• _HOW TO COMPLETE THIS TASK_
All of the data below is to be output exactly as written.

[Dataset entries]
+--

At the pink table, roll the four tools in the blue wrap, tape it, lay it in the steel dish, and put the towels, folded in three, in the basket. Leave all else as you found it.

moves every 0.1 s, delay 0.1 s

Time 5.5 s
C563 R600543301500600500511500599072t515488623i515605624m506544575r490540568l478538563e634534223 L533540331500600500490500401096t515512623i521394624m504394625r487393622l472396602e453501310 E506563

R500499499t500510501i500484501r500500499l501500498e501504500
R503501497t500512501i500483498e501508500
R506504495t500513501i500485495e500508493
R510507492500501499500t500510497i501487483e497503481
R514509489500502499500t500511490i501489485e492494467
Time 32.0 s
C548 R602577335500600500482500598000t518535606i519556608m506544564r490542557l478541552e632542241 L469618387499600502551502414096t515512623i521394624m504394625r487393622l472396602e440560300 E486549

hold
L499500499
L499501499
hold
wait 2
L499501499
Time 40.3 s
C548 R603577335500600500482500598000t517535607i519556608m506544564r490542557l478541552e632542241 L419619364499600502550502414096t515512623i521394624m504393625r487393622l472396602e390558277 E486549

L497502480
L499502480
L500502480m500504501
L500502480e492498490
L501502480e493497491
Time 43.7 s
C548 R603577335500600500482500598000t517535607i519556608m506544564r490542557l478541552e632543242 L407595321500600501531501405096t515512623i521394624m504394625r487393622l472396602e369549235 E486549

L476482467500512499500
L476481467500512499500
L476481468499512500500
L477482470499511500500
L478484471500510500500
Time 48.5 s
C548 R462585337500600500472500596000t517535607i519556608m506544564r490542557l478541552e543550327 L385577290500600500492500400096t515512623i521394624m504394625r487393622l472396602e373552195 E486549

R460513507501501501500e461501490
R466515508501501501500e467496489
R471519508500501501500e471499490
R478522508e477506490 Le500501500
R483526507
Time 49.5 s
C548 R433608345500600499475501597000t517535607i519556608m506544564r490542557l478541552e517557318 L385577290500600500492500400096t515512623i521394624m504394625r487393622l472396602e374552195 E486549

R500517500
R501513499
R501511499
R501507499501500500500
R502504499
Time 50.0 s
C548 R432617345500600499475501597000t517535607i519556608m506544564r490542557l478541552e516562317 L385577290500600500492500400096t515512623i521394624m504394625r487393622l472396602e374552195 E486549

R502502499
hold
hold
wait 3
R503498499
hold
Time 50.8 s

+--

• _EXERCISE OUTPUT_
At the pink table, roll the four tools in the blue wrap, tape it, lay it in the steel dish, and put the towels, folded in three, in the basket. Leave all else as you found it.

moves every 0.1 s, delay 0.1 s

Time 5.5 s
C563 R600543301500600500511500599072t515488623i515605624m506544575r490540568l478538563e634534223 L533540331500600500490500401096t515512623i521394624m504394625r487393622l472396602e453501310 E506563

R500499499t500510501i500484501r500500499l501500498e501504500
R503501497t500512501i500483498e501508500
R506504495t500513501i500485495e500508493
R510507492500501499500t500510497i501487483e497503481
R514509489500502499500t500511490i501489485e492494467
Time 32.0 s
C548 R602577335500600500482500598000t518535606i519556608m506544564r490542557l478541552e632542241 L469618387499600502551502414096t515512623i521394624m504394625r487393622l472396602e440560300 E486549

hold
L499500499
L499501499
hold
wait 2
L499501499
Time 40.3 s
C548 R603577335500600500482500598000t517535607i519556608m506544564r490542557l478541552e632542241 L419619364499600502550502414096t515512623i521394624m504393625r487393622l472396602e390558277 E486549

L497502480
L499502480
L500502480m500504501
L500502480e492498490
L501502480e493497491
Time 43.7 s
C548 R603577335500600500482500598000t517535607i519556608m506544564r490542557l478541552e632543242 L407595321500600501531501405096t515512623i521394624m504394625r487393622l472396602e369549235 E486549

L476482467500512499500
L476481467500512499500
L476481468499512500500
L477482470499511500500
L478484471500510500500
Time 48.5 s
C548 R462585337500600500472500596000t517535607i519556608m506544564r490542557l478541552e543550327 L385577290500600500492500400096t515512623i521394624m504394625r487393622l472396602e373552195 E486549

R460513507501501501500e461501490
R466515508501501501500e467496489
R471519508500501501500e471499490
R478522508e477506490 Le500501500
R483526507
Time 49.5 s
C548 R433608345500600499475501597000t517535607i519556608m506544564r490542557l478541552e517557318 L385577290500600500492500400096t515512623i521394624m504394625r487393622l472396602e374552195 E486549

R500517500
R501513499
R501511499
R501507499501500500500
R502504499
Time 50.0 s
C548 R432617345500600499475501597000t517535607i519556608m506544564r490542557l478541552e516562317 L385577290500600500492500400096t515512623i521394624m504394625r487393622l472396602e374552195 E486549

R502502499
hold
hold
wait 3
R503498499
hold
Time 50.8 s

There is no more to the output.